The organization is back under its original name, now led by Maeven McGovern, who first joined as health education coordinator in 2008, left in 2021, and returned a year ago as program evaluation consultant before being hired as executive director last November. The staff is lean: McGovern, three volunteer board members, three media instructors, a program manager, and consultants handling HR and tech. "We are being cautious and wanting to make sure that we're prioritizing the sustainability of the organization above all else," McGovern told The Oaklandside.

Getting back to this corner required paying off significant debt.
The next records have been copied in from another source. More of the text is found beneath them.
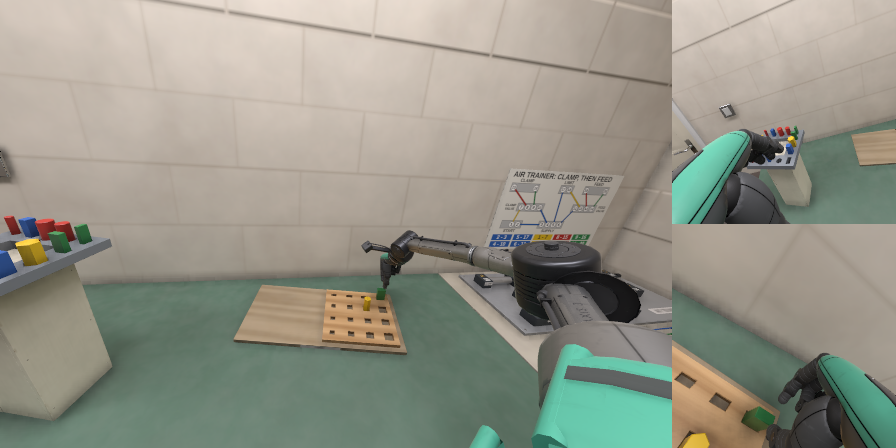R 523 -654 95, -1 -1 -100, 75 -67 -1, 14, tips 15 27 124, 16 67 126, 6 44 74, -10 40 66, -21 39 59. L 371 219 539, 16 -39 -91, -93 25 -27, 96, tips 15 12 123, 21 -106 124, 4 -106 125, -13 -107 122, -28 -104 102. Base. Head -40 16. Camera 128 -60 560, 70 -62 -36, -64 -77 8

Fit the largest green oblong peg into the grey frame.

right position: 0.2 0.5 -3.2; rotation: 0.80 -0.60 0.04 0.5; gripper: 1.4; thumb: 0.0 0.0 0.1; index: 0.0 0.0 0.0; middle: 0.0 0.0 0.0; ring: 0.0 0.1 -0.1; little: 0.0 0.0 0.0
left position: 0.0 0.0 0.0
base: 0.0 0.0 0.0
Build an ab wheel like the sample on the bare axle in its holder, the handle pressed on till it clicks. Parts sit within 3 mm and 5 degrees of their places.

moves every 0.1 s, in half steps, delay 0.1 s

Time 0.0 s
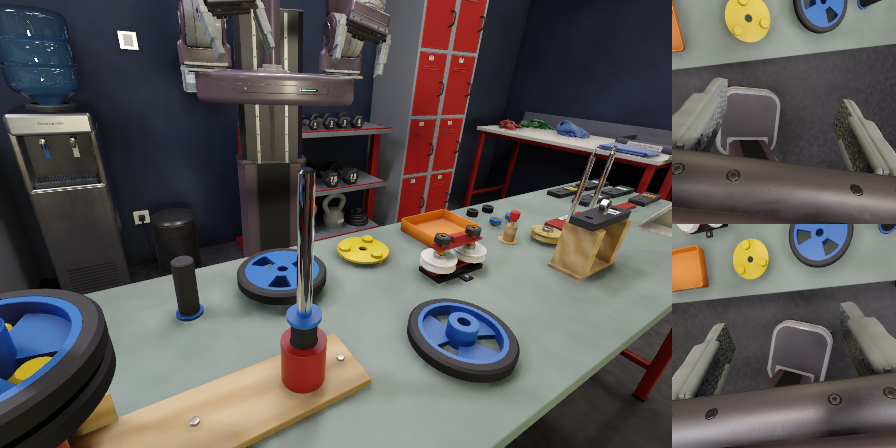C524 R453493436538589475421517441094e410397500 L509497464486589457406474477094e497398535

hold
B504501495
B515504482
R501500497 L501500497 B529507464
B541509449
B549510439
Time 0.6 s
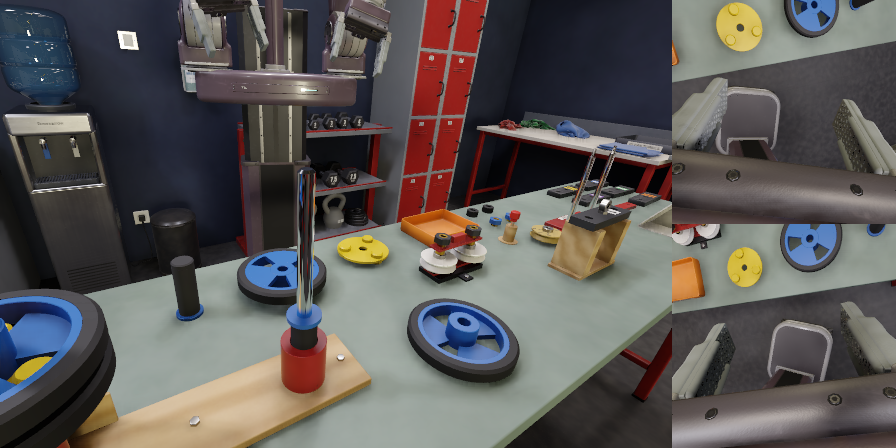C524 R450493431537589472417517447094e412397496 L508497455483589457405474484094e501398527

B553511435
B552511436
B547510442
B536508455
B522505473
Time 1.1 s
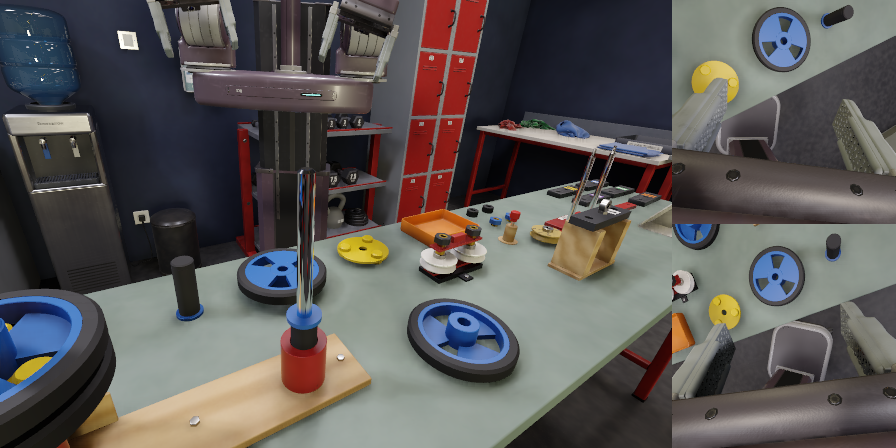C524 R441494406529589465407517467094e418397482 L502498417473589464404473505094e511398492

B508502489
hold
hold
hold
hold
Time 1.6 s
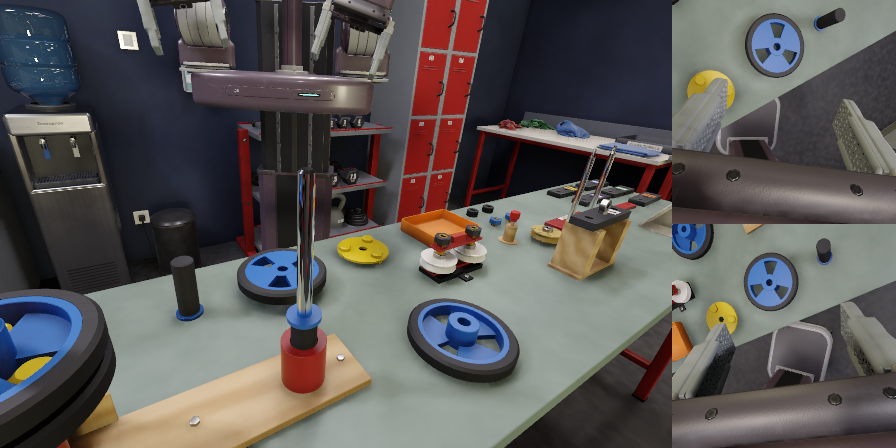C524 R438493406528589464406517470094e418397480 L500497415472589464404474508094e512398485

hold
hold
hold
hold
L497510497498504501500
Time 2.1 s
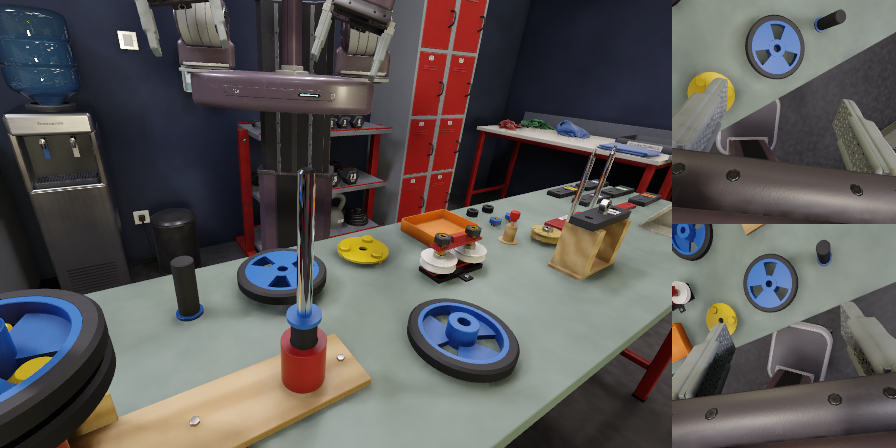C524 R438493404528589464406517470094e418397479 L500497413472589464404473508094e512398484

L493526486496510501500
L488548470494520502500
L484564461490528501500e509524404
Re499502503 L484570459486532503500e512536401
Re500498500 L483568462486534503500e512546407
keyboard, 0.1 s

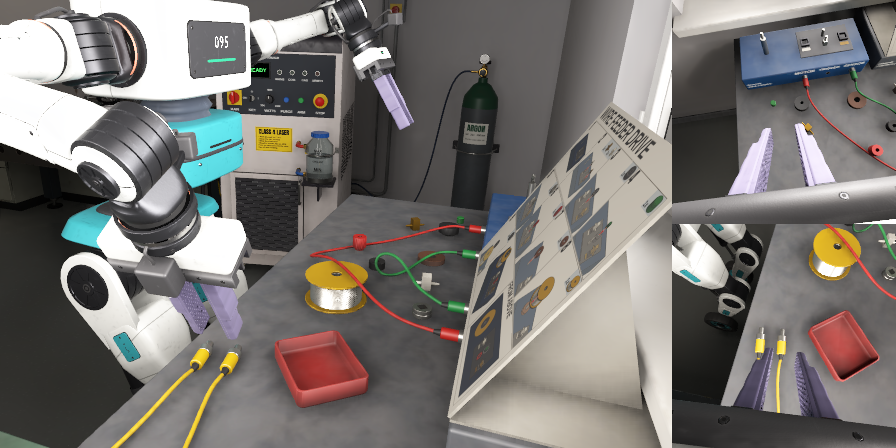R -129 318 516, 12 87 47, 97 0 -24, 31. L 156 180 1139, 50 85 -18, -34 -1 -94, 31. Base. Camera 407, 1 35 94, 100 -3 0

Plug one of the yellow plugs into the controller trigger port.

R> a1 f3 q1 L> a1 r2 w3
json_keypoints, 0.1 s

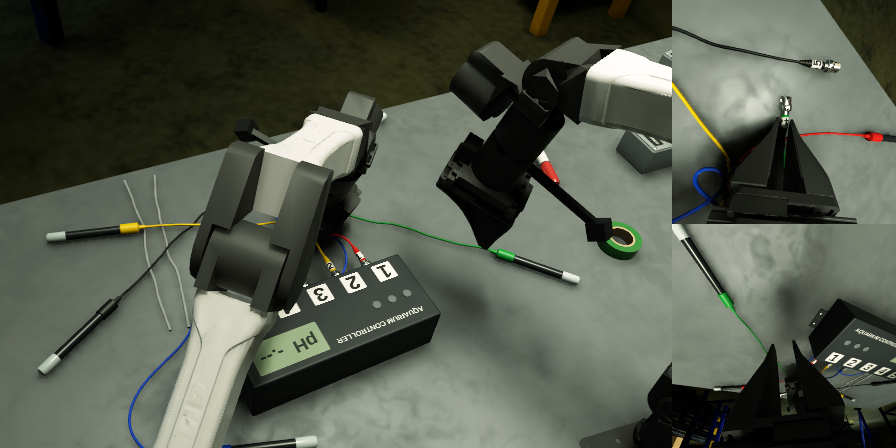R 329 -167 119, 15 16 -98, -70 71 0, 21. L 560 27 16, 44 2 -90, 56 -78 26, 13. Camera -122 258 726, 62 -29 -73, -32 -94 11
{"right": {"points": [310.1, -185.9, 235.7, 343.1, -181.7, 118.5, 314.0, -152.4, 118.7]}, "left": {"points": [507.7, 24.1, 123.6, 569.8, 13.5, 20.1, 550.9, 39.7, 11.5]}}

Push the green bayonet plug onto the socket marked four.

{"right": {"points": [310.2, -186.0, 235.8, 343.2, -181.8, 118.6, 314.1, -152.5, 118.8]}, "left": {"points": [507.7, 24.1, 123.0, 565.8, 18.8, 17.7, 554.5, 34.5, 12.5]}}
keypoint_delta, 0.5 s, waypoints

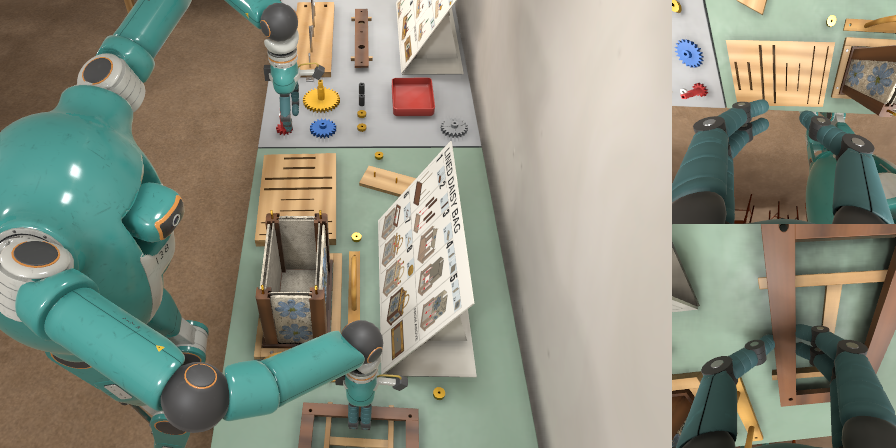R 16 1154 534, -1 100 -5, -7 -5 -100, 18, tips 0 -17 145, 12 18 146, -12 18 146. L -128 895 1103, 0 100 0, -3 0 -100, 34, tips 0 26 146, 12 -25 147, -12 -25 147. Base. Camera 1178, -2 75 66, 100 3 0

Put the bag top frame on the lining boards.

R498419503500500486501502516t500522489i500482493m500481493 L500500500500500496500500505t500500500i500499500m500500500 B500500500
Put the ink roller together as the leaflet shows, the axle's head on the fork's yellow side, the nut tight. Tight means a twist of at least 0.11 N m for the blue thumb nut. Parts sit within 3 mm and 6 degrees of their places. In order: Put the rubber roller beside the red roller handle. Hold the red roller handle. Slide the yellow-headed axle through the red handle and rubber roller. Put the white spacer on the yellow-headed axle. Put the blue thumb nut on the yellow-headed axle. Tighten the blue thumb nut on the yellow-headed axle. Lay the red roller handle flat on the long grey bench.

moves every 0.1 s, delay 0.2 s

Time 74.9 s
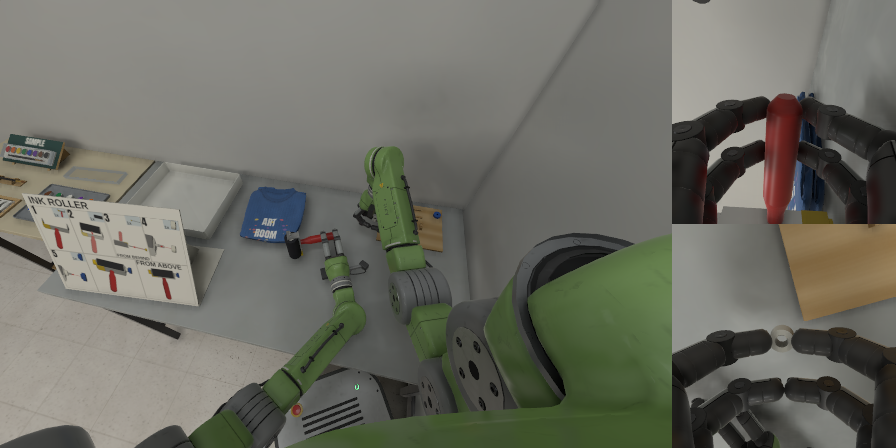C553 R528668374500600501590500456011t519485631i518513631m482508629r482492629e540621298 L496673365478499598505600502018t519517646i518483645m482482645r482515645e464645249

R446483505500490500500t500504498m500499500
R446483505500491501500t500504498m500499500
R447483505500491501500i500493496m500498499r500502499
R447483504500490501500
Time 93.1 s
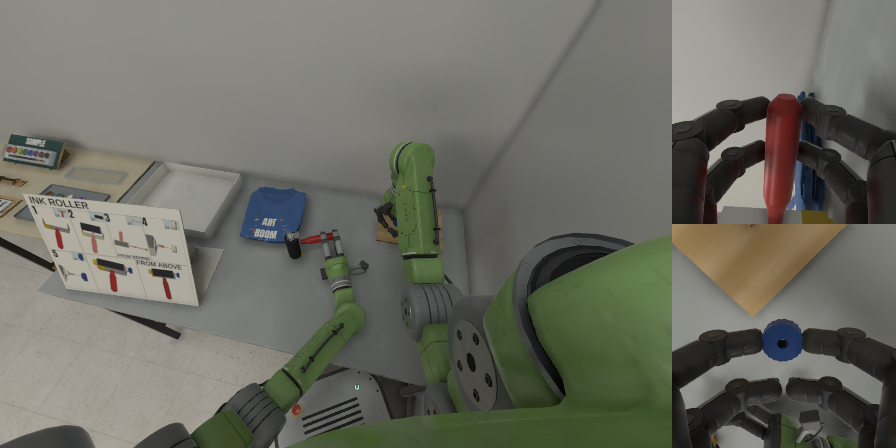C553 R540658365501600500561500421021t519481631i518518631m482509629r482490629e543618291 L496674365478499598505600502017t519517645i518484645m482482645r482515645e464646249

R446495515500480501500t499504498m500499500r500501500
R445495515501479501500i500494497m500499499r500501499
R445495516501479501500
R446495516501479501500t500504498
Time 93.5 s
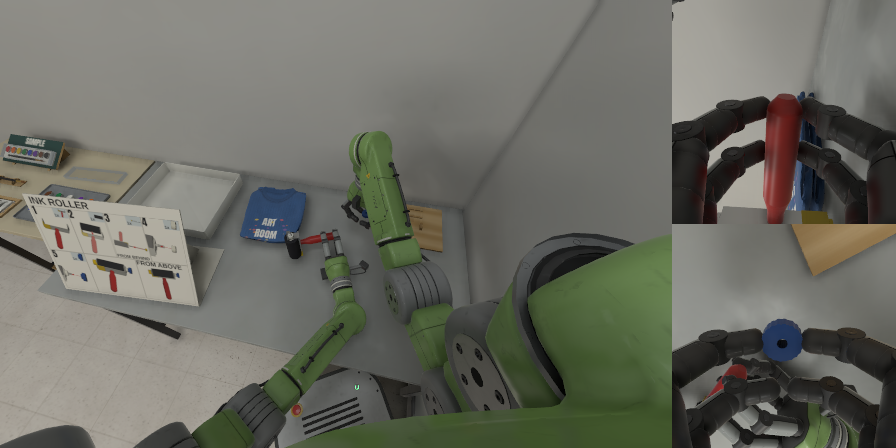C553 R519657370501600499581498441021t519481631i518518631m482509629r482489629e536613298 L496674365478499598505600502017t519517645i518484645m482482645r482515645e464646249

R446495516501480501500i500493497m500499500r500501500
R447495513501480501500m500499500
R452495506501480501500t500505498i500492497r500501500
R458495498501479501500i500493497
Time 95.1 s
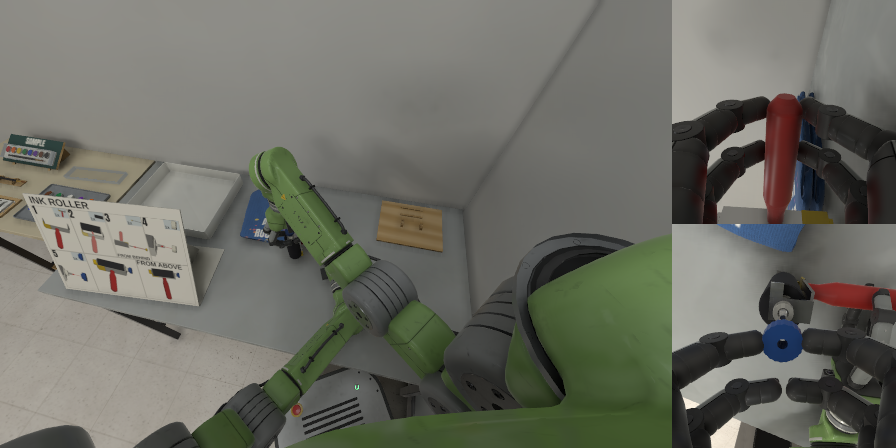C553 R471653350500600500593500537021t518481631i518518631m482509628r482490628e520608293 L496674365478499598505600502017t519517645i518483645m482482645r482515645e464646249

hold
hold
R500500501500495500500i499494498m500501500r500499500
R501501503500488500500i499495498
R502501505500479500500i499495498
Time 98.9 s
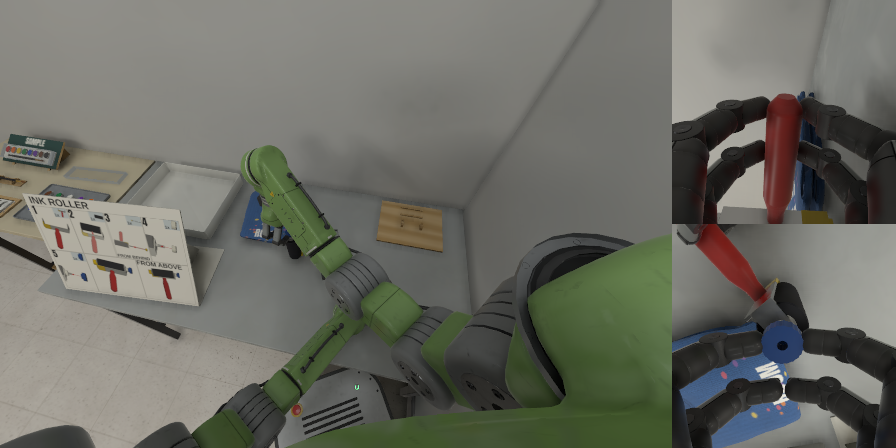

O'Leary credited Community Vision, Elevate Youth California, and the California Wellness Foundation, plus support she called unexpected — from the organization's bank, its insurance company, and alumni. "This reopening was powered by alumni staff, students who came to try and ensure that the organization continued, and that it retained ownership of the building," she said.

Youth Radio was founded in 1993 by O'Leary to give young people a platform in media and music. The careers that started at 1701 Broadway include KQED culture reporter Pendarvis Harshaw, hip-hop artist Iamsu!, R&B artist 1-OAK, and Oliver "Kuya" Rodriguez of the HBK Gang collective. Leon Sykes, who spent years teaching at Fremont High, started as an intern and eventually hosted "Streets is Talking" on All Day Play. "This is a program that gave a lot of us skills to build careers and even teach others," Sykes told The Oaklandside.

An open house is set for Friday, June 26, from 5 to 7 p.m. at 1701 Broadway — live music, free food, and the building lit up again on a downtown corner that's been quiet for the better part of two years.